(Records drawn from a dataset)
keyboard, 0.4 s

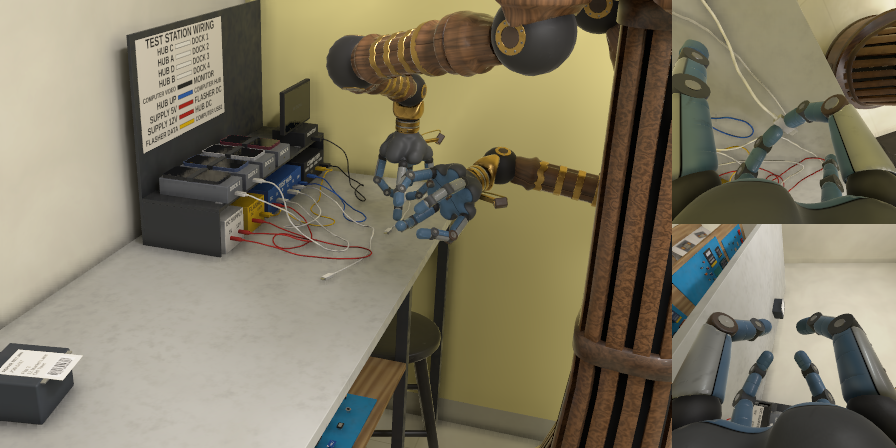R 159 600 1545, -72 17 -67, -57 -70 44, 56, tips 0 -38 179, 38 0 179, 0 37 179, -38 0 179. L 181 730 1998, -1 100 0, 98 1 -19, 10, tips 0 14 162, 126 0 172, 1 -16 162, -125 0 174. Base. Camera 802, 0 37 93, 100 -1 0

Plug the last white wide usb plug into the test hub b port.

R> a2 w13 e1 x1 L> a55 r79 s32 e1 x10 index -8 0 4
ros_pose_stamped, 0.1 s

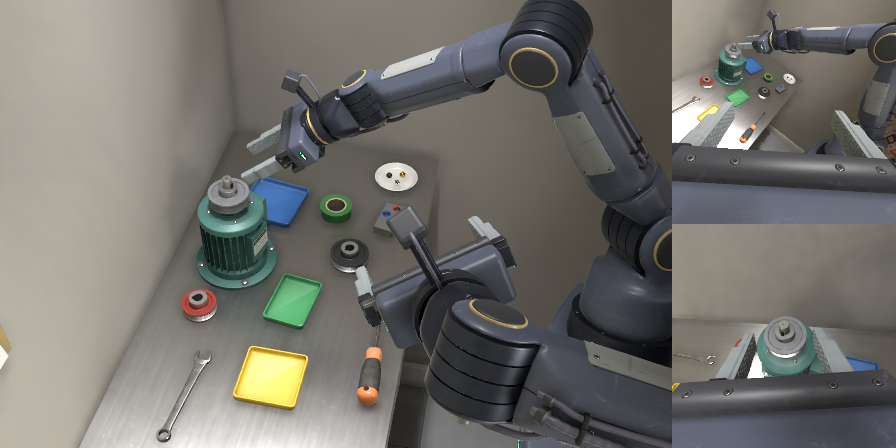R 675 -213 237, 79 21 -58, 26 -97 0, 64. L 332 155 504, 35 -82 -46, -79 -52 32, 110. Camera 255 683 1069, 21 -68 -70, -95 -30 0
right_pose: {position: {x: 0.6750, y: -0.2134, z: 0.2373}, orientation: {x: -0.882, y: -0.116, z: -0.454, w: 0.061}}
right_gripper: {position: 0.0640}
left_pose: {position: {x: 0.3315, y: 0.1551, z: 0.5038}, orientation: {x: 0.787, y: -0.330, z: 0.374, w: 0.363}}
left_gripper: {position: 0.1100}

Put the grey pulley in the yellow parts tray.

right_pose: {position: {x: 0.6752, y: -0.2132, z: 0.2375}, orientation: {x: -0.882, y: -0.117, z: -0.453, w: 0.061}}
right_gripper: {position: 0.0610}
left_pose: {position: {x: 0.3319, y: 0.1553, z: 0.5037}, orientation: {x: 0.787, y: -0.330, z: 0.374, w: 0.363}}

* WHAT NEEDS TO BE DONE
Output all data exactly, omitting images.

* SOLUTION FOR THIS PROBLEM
keyboard, 0.4 s

R 159 600 1545, -72 17 -67, -57 -70 44, 56, tips 0 -38 179, 38 0 179, 0 37 179, -38 0 179. L 181 730 1998, -1 100 0, 98 1 -19, 10, tips 0 14 162, 126 0 172, 1 -16 162, -125 0 174. Base. Camera 802, 0 37 93, 100 -1 0

Plug the last white wide usb plug into the test hub b port.

R> a2 w13 e1 x1 L> a55 r79 s32 e1 x10 index -8 0 4
ros_pose_stamped, 0.1 s

R 675 -213 237, 79 21 -58, 26 -97 0, 64. L 332 155 504, 35 -82 -46, -79 -52 32, 110. Camera 255 683 1069, 21 -68 -70, -95 -30 0
right_pose: {position: {x: 0.6750, y: -0.2134, z: 0.2373}, orientation: {x: -0.882, y: -0.116, z: -0.454, w: 0.061}}
right_gripper: {position: 0.0640}
left_pose: {position: {x: 0.3315, y: 0.1551, z: 0.5038}, orientation: {x: 0.787, y: -0.330, z: 0.374, w: 0.363}}
left_gripper: {position: 0.1100}

Put the grey pulley in the yellow parts tray.

right_pose: {position: {x: 0.6752, y: -0.2132, z: 0.2375}, orientation: {x: -0.882, y: -0.117, z: -0.453, w: 0.061}}
right_gripper: {position: 0.0610}
left_pose: {position: {x: 0.3319, y: 0.1553, z: 0.5037}, orientation: {x: 0.787, y: -0.330, z: 0.374, w: 0.363}}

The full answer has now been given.